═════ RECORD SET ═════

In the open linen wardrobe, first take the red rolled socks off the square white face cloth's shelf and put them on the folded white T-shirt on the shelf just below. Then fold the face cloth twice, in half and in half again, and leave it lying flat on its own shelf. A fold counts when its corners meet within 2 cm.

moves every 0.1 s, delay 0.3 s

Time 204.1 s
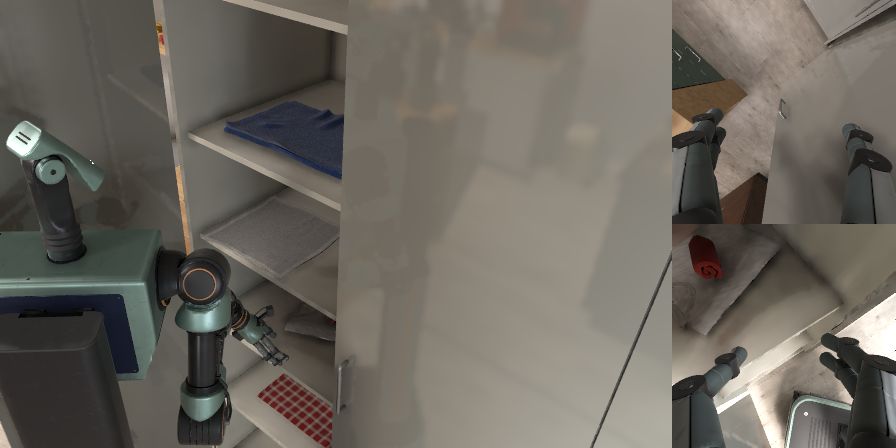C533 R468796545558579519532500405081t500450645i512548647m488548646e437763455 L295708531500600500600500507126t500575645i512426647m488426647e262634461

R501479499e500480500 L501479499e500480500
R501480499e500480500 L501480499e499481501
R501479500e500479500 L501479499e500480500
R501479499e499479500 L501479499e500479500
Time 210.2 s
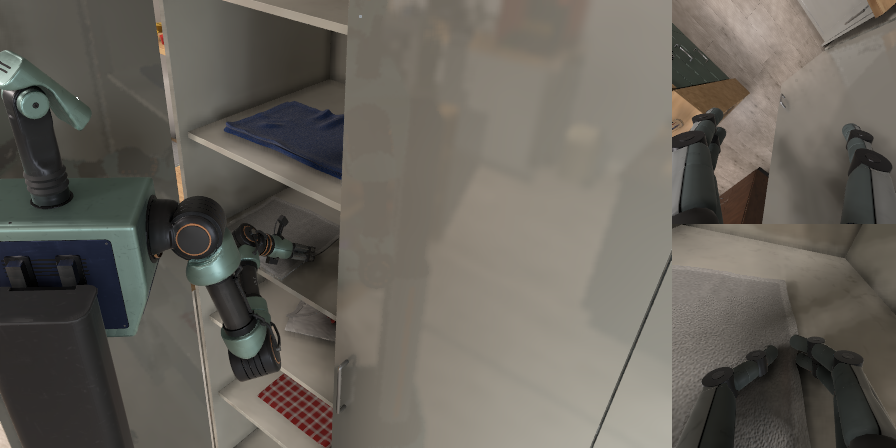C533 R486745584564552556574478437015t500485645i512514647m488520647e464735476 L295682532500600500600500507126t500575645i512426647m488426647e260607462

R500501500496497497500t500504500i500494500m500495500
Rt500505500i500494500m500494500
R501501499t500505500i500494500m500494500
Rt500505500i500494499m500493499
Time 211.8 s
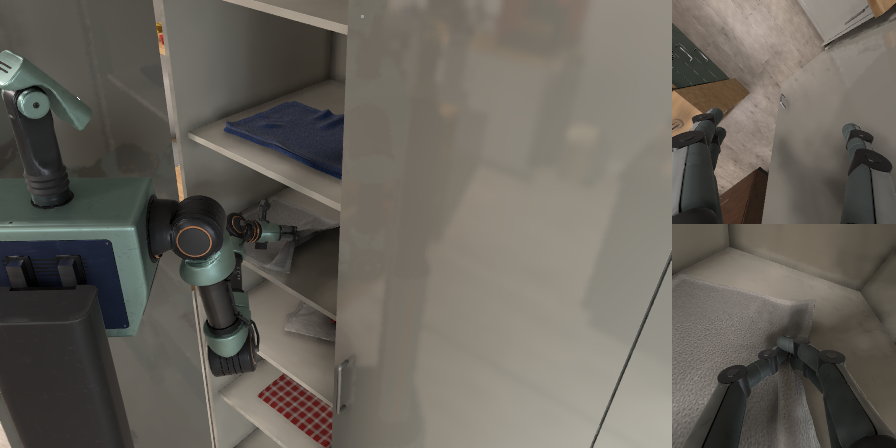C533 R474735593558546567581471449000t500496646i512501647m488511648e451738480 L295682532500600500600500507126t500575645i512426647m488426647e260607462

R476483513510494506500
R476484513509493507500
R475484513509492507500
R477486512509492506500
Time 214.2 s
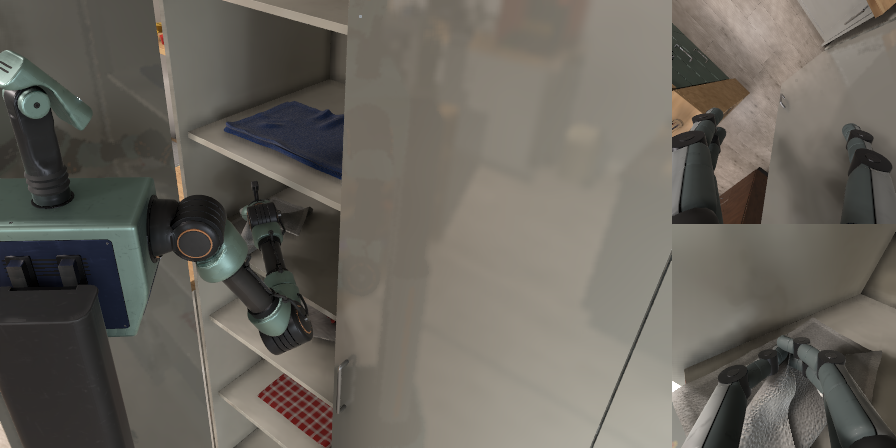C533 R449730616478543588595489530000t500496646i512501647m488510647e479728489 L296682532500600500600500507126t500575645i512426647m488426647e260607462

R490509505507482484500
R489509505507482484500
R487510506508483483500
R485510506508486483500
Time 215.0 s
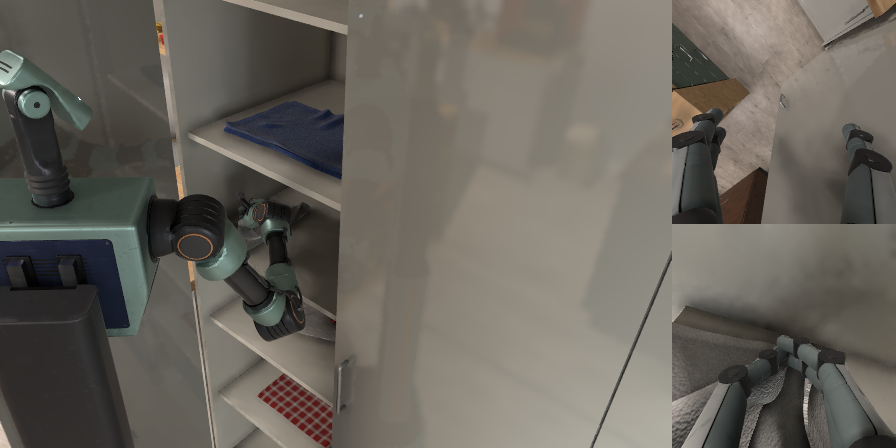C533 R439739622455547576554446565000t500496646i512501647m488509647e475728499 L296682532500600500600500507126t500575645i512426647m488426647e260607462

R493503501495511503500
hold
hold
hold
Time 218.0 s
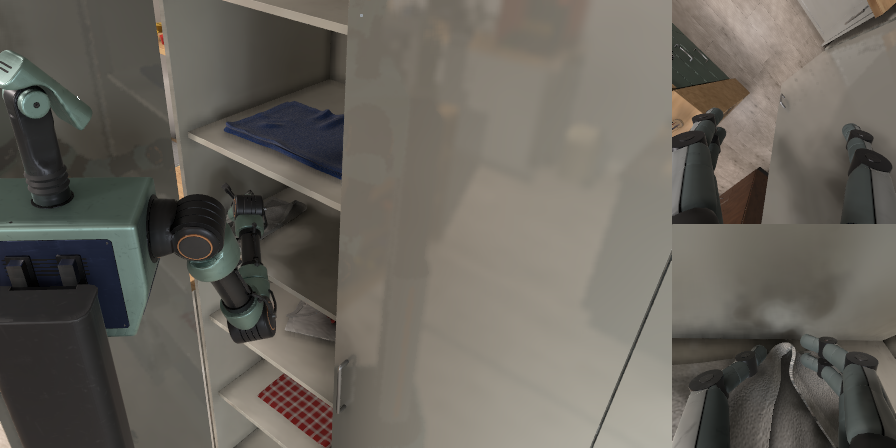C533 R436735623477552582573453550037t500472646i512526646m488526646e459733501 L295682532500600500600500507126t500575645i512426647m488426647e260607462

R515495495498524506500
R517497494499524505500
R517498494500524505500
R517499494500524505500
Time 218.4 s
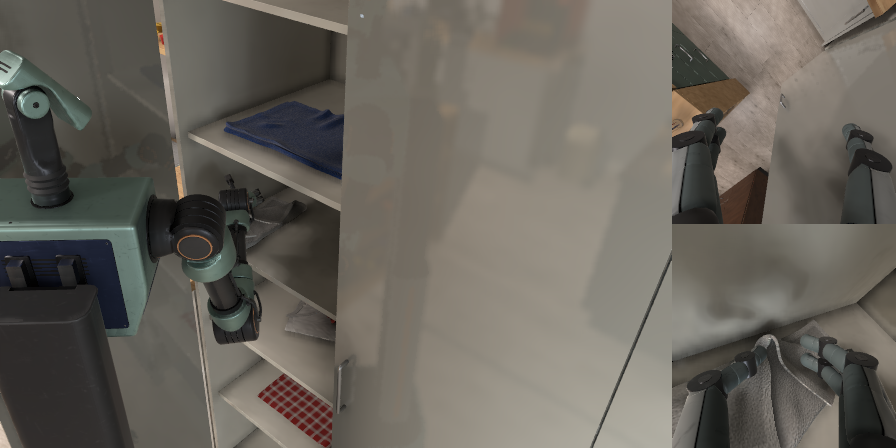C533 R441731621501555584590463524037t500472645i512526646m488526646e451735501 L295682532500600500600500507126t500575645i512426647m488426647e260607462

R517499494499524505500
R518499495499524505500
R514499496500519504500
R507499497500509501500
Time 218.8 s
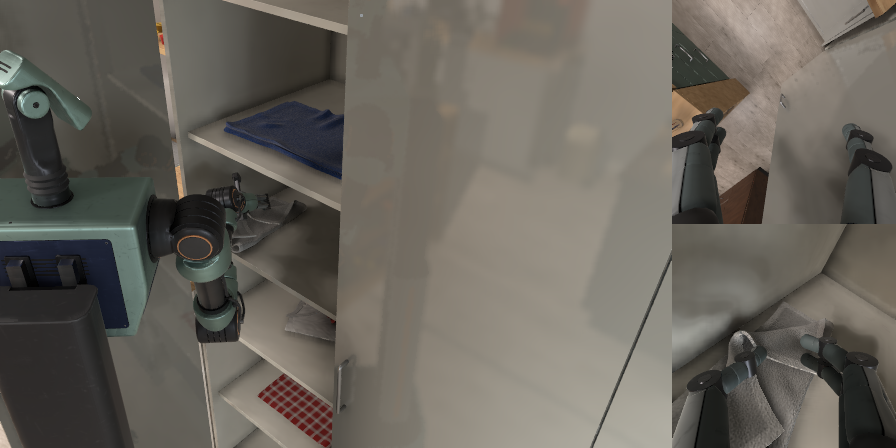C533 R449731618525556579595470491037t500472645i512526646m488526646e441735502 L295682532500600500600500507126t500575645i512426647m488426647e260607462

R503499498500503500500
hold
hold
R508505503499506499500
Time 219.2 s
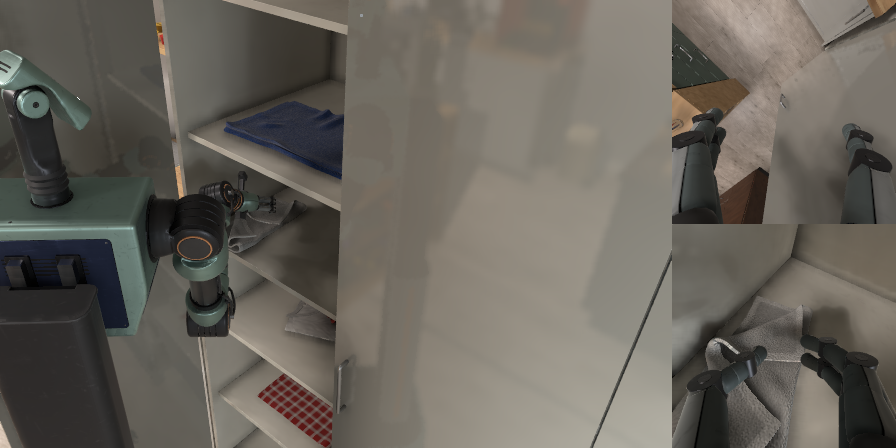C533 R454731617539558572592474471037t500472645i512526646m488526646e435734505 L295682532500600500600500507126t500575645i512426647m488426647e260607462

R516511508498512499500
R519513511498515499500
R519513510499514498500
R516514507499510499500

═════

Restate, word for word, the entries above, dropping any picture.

In the open linen wardrobe, first take the red rolled socks off the square white face cloth's shelf and put them on the folded white T-shirt on the shelf just below. Then fold the face cloth twice, in half and in half again, and leave it lying flat on its own shelf. A fold counts when its corners meet within 2 cm.

moves every 0.1 s, delay 0.3 s

Time 204.1 s
C533 R468796545558579519532500405081t500450645i512548647m488548646e437763455 L295708531500600500600500507126t500575645i512426647m488426647e262634461

R501479499e500480500 L501479499e500480500
R501480499e500480500 L501480499e499481501
R501479500e500479500 L501479499e500480500
R501479499e499479500 L501479499e500479500
Time 210.2 s
C533 R486745584564552556574478437015t500485645i512514647m488520647e464735476 L295682532500600500600500507126t500575645i512426647m488426647e260607462

R500501500496497497500t500504500i500494500m500495500
Rt500505500i500494500m500494500
R501501499t500505500i500494500m500494500
Rt500505500i500494499m500493499
Time 211.8 s
C533 R474735593558546567581471449000t500496646i512501647m488511648e451738480 L295682532500600500600500507126t500575645i512426647m488426647e260607462

R476483513510494506500
R476484513509493507500
R475484513509492507500
R477486512509492506500
Time 214.2 s
C533 R449730616478543588595489530000t500496646i512501647m488510647e479728489 L296682532500600500600500507126t500575645i512426647m488426647e260607462

R490509505507482484500
R489509505507482484500
R487510506508483483500
R485510506508486483500
Time 215.0 s
C533 R439739622455547576554446565000t500496646i512501647m488509647e475728499 L296682532500600500600500507126t500575645i512426647m488426647e260607462

R493503501495511503500
hold
hold
hold
Time 218.0 s
C533 R436735623477552582573453550037t500472646i512526646m488526646e459733501 L295682532500600500600500507126t500575645i512426647m488426647e260607462

R515495495498524506500
R517497494499524505500
R517498494500524505500
R517499494500524505500
Time 218.4 s
C533 R441731621501555584590463524037t500472645i512526646m488526646e451735501 L295682532500600500600500507126t500575645i512426647m488426647e260607462

R517499494499524505500
R518499495499524505500
R514499496500519504500
R507499497500509501500
Time 218.8 s
C533 R449731618525556579595470491037t500472645i512526646m488526646e441735502 L295682532500600500600500507126t500575645i512426647m488426647e260607462

R503499498500503500500
hold
hold
R508505503499506499500
Time 219.2 s
C533 R454731617539558572592474471037t500472645i512526646m488526646e435734505 L295682532500600500600500507126t500575645i512426647m488426647e260607462

R516511508498512499500
R519513511498515499500
R519513510499514498500
R516514507499510499500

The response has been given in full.